On Sun, Jun 10, 2012 at 2:36 PM, Paul Moore <p.f.moore@gmail.com> wrote:
To use that would need Armin's approval and support. So far he's not commented here.
Only if you want a different license than 3-clause BSD. P.S. I love this thread. Great suggestion. :) -- Devin

On Tue, Jun 12, 2012 at 2:34 PM, Antoine Pitrou <solipsis@pitrou.net> wrote:
I wrote that quickly. I don't want a circular dependency or things that aren't well established standards in hashlib. I see hashlib as being for low level algorithms only (FIPS standards, etc) where fast implementations are available in most VM runtimes. hmac depends on hashlib therefore nothing in hashlib should ever depend on hmac. That doesn't prevent someone from deciding hmac shouldn't be a module of its own and moving it to live within hashlib some day but that would seem like needless API churn outside of a major language version change. -gps

I'd love to have a PBKDF2 implementation in the stdlib. My flufl.password module has an implementation donated by security expert Bob Fleck. Any insecure implementation bugs are solely blamed on me though. ;) http://bazaar.launchpad.net/~barry/flufl.password/trunk/view/head:/flufl/pas... The API is a little odd because it fits into the larger API for flufl.password, but if it's useful, I'd happily cleanup and donate the code for the stdlib. OTOH, I'd be just as happy (maybe more) to get rid of it in favor of a stdlib implementation. Cheers, -Barry

Am 13.06.2012 22:38, schrieb Barry Warsaw:
At first glance your implementation is vulnerable to side channel attacks because you aren't using a constant time equality function. Also you are using the least secure variant of PBKDF2 (SHA-1 instead of SHA-256 or SHA-512). At least you are using os.urandom() as source for the salt, which is usually fine. Passlib supports the LDAP variants, too. [1] Outside of LDAP the established notation is $pbkdf2-digest$rounds$salt$checksum. Christian [1] http://packages.python.org/passlib/lib/passlib.hash.ldap_pbkdf2_digest.html

Le 10/06/2012 15:05, Masklinn a écrit :
PBKDF2 can be implemented in 15 lines of code based on the hmac and hashlib modules: https://github.com/mitsuhiko/python-pbkdf2/blob/master/pbkdf2.py Although the code is short, it is easy to get wrong.

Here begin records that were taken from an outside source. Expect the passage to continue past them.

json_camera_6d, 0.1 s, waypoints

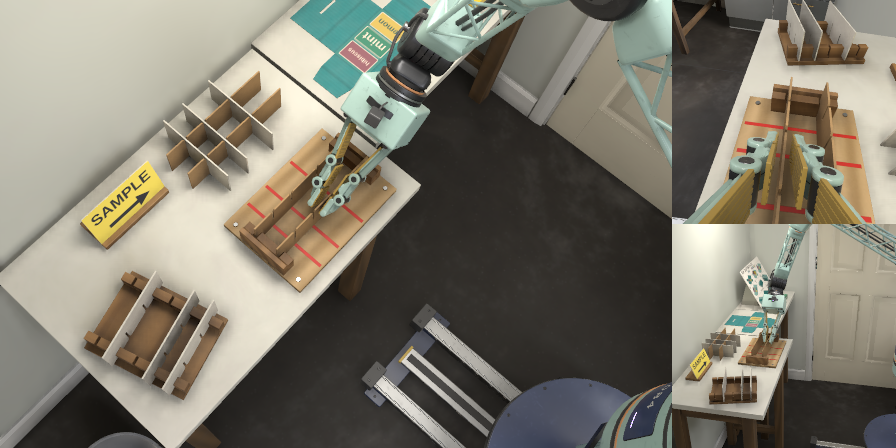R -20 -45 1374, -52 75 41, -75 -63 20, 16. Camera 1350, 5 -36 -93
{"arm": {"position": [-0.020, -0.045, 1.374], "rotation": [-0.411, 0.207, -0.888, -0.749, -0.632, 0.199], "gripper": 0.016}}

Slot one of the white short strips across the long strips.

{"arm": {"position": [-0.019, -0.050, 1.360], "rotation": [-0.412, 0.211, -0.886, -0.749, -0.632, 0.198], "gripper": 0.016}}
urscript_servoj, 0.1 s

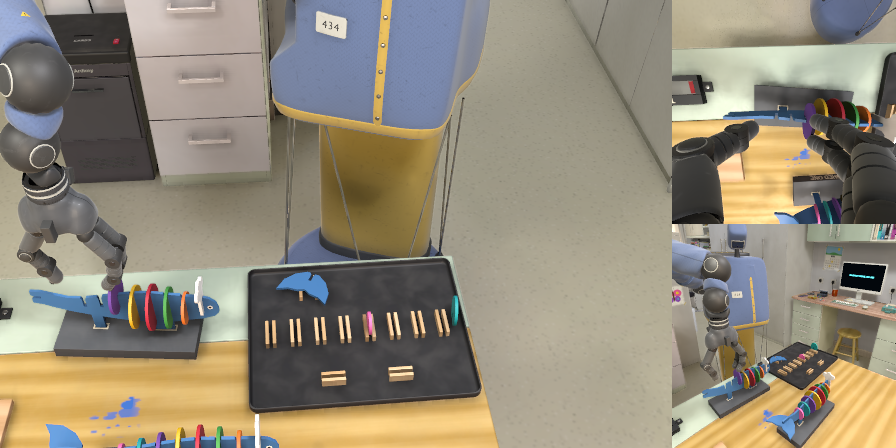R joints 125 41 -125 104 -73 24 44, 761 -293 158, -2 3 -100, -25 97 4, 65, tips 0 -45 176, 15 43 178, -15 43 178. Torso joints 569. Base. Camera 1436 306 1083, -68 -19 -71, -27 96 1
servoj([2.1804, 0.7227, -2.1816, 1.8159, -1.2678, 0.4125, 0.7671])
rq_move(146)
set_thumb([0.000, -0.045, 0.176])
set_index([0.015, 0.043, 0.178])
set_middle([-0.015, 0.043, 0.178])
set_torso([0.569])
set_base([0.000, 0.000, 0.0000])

So I think it would be nice to have in the stdlib, tested once and for all. Also, PBKDF2 is a well-defined spec that will not change (or it will be called PBKDF3 or something) which I think makes it a good fit for the stdlib. I would suggest to have Armin’s implementation (linked above) included as-is, but it’s probably too late for 3.3. -- Simon Sapin

On Mon, Jun 11, 2012 at 12:17 AM, Simon Sapin <simon.sapin@kozea.fr> wrote:
It's cutting it very fine relative to the beta feature freeze (which is in a couple of weeks), but it could still make it in as a very reasonable addition to the standard library. The hmac module has already been enhanced with a "secure_compare" function for 3.3 to perform string and byte sequence comparisons that don't leak as much information about the expected result under timing attacks (it still leaks the expected length, but beyond that the running time of the comparison should be constant for a given digest length). Since the PBKDF2 key derivation requires hmac, and hmac depends on hashlib (to provide the default hash algorithm for hmac.HMAC), I believe the best way to expedite this would be to: 1. Create an issue on bugs.python.org proposing just the binary version of pbkdf2 as an enhancement to hmac 2. Attach a patch that updates Lib/hmac.py, Lib/test/test_hmac.py and Doc/library/hmac.rst accordingly (this will likely require changes to work with bytes rather than 2.x strings) 3. Adds a "min_salt_len" parameter to discourage short salt values (rather than the "weak_salt" boolean flag suggested by Masklinn) 4. Post to python-dev proposing the addition of that function for Python 3 Having needed a key derivation function myself not that long ago, and with the recent high profile password database breaches Masklinn noted, this seems like a very reasonable addition to me. Cheers, Nick. -- Nick Coghlan | ncoghlan@gmail.com | Brisbane, Australia

On 2012-06-10, at 17:28 , Nick Coghlan wrote:
Although it makes sense from a dependency POV, I'm not sure it's the best place to put it as people in need of knowing about PBKDF2 would be more likely to be browsing hashlib, and — more importantly — PBKDF2 isn't a MAC, the usage of hmac underlying it being mostly incidental. If PBKDF2 alone is added, I think putting it in its own module (parallel to hmac) would be cleaner, *that* can be deprecated if more cryptographic hashes of that style (e.g. bcrypt, scrypt) are added later on in the style of md5 -> hashlib.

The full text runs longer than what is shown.